Algo estava acontecendo na saída do aeroporto. Eu conseguia ouvir um alvoroço, e os flashes das câmeras clareavam a portaria. Os seguranças que o meu pai enviou fizeram um corredor humano para que eu pudesse atravessar até o blindado.

Sem saber o que estava acontecendo, comecei a caminhar por entre os seguranças. Ao passar pela portaria, me deparei com uma enxurrada de celulares que passavam pelos buracos dos braços dos seguranças e tentavam acertar a minha boca.

Dezenas de jornalistas lutavam por algum espaço mínimo na tentativa de arrancar algo de mim. Um deles usou a panturrilha de um segurança como degrau e tentou furar o corredor. O segurança, irritado com a ousadia do repórter, tomou o seu celular e atirou ao longe. A atitude não serviu de exemplo para os outros. Eles continuaram atirando perguntas.

— Como você conseguiu fugir?

— Quanto exigiram em dinheiro?

— Você conseguiu imobilizá-los?

— É verdade que você foi sequestrada por acionistas rivais do seu pai? — o quê? De onde saiu essa?

A pressão que os jornalistas faziam nas costas dos seguranças tornava o corredor mais estreito em cada passo apressado que eu dava. Do meio do caminho até o carro, os jornalistas perdiam espaço para homens e mulheres as quais eu nunca tinha visto na vida. Emitiam uma agressividade sem igual. Eram como cães raivosos.

— Ele não pode fazer isso conosco!

— Agora que voltou, pergunte a ele como sustentarei os meus filhos.

— Por que voltou? Seu pai derrubou a minha casa. Era para você ter morrido!

Quando um dos seguranças abriu e protegeu a porta do sedan, um protestante furou o bloqueio e tentou me acertar na cabeça, mas eu me inclinei para trás e mergulhei no banco traseiro do carro. O homem teria me machucado pra valer, se aquele golpe tivesse me atingido. Aqueles homens estavam tomados pelo ódio, e para variar, foram alimentados por atitudes do meu pai.

Os seguranças me levaram até a minha casa do campo. As empregadas fizeram uma fila para me recepcionar. Eu saudei a cada uma delas. Os seguranças só pararam de me acompanhar quando eu cheguei no quarto.

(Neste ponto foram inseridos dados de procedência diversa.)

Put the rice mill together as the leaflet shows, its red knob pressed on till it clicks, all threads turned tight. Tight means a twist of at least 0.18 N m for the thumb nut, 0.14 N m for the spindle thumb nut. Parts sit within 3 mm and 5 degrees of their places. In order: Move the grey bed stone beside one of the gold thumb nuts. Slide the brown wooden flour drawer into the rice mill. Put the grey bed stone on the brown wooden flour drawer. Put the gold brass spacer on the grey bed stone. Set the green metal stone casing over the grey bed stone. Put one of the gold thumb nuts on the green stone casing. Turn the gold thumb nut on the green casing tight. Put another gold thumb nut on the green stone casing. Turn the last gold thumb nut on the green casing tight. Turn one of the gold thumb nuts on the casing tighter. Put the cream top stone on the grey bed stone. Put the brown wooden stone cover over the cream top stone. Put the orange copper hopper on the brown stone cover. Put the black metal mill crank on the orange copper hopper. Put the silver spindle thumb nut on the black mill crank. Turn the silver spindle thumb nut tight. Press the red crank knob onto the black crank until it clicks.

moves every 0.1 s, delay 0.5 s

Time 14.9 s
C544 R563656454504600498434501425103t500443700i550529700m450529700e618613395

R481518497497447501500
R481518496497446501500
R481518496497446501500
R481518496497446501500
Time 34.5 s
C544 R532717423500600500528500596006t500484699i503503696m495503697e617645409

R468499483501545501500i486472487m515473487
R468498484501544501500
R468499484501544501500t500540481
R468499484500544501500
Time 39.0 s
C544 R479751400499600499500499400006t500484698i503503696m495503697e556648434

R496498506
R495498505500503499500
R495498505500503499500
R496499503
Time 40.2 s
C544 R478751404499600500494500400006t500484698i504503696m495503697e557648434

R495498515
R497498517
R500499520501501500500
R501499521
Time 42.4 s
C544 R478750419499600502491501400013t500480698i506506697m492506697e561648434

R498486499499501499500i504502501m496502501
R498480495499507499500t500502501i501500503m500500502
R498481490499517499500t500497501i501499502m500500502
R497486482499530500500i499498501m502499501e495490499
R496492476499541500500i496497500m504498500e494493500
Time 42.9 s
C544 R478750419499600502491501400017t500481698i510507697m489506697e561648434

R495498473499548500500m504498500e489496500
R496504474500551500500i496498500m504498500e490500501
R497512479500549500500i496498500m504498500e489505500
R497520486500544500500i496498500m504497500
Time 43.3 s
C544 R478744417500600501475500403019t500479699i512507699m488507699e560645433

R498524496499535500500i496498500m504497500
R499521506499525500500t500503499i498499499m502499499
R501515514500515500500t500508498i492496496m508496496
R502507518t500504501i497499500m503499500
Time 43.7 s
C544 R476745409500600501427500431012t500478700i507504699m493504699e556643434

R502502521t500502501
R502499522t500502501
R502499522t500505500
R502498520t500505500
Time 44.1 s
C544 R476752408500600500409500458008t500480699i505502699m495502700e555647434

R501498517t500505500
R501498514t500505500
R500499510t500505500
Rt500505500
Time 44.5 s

Um homem com jaleco e uma maleta esperava por mim, de imediato, imaginei que fosse algum médico enviado para me averiguar. O meu palpite estava certo.

— Você está bem?

— Estou.

— Bem, você sabe que eu precisarei checar de toda forma — o médico retirou o estetoscópio da mala.

— Cadê o meu pai?

— Ele não pôde vir.

Era de se esperar. Eu passo um ano fora e, mesmo assim, ele envia outro em seu lugar. — Só irei permitir que me examine na presença do meu pai.

— Não, por favor. Ele foi imponente quando me alertou para retornar com o seu diagnóstico. Você passará pela psicóloga depois daqui, então você poderá exigir isso para ela.

Pobre homem. O desespero originado da minha fala enfraqueceu a sua voz. Caso eu me negasse, provavelmente, ele perderia o seu emprego. O meu pai não tem escrúpulos, e tendo a certeza disso, eu permiti que o médico me examinasse.

— Aparentemente está tudo bem com você — o médico guardou o jaleco — não cabe a mim saber os motivos do seu desaparecimento, mas o seu pai pediu que eu lhe entregasse isto.

O homem me entregou uma carta, fez umas últimas anotações e deixou o meu quarto. O meu pai foi esperto, ele sabia que eu o ignoraria se tentasse me contatar por internet

De dentro do envelope vermelho, eu retirei a folha de ofício com escritos impressos.

"Espero que tenha deixado o médico lhe examinar.

Lhe escrevo da Rússia. Eu estava em uma reunião de extrema importância quando você me ligou. Precisei me desdobrar para conseguir tirar você da Nigéria. O que maldição você estava fazendo naquele lugar? Conversaremos sobre isso depois, não tenho previsão de quando, mas iremos.

Você causou um rombo imenso no faturamento da empreiteira. O dinheiro que você precisou para limpar a merda dos seus amigos, ou seja, lá o que aqueles estrangeiros são seus, não vai voltar facilmente.

Você não sabe o tanto de esforço que eu fiz para saber do seu paradeiro, assim que soube que você tinha fugido. Contratei equipe de buscas, mandei detetives para averiguar os contatos do seu celular, mas nunca encontrava nada.

E eu sei que não foi nenhum sequestro, você foi embora por vontade própria!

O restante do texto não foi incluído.